Of course, there’s always Tangiers, which is a lovely location for the movie – though much of it is spent in the bordello, which is oddly located in a cemetery. And there are a few creative shots that are fun, like a POV perspective from inside a casket, or Madame Viera’s response to Felix being wholly reflected in his sunglasses.
And there are few action scenes of note, like Diane’s friend, Liza, beating the crap out of the hoods in a couple of instances – sadly before being recaptured. And another in which Fernando is chased after by hoods, hides in a car in a scrapyard and the hoods set it on fire, blowing up the whole pile of cars to drive him out.
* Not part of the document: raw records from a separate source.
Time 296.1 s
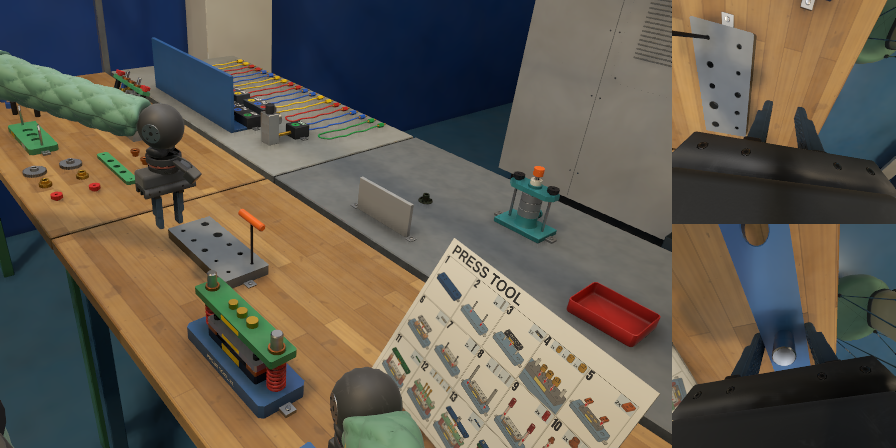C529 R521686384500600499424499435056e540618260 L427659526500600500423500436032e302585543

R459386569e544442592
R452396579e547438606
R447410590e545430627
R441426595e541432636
I’d never seen that on screen before.
And I do appreciate the film’s attempt to spotlight the plague of sex slavery, which I didn’t realize was such a problem in the ’60s, well before online pornography made sex lucrative beyond most people’s dreams. It’s too bad that it’s not really addressed in any significant way, other than showing the young women in captivity.
Perhaps showing the abuse and conditioning that these women are subjected to would have made the picture grimmer than its producers intended, but it’s hard to fathom taking a shallow approach on the subject; seems to me that tackling it more seriously would have added much-needed poignancy and urgency to the picture.
Still, at least it was spotlighted.
But it’s obviously not enough to redeem ‘House of 1,000 Dolls’, which leaves its audience with the impression that it’s just been witness to a half-hearted, unimaginative exercise in movie-making. Ultimately, it’s a motion picture that fails to convince anyone -including its apathetic participants- that it has any reason to exist.
There’s certainly worse, but it’s forgettable.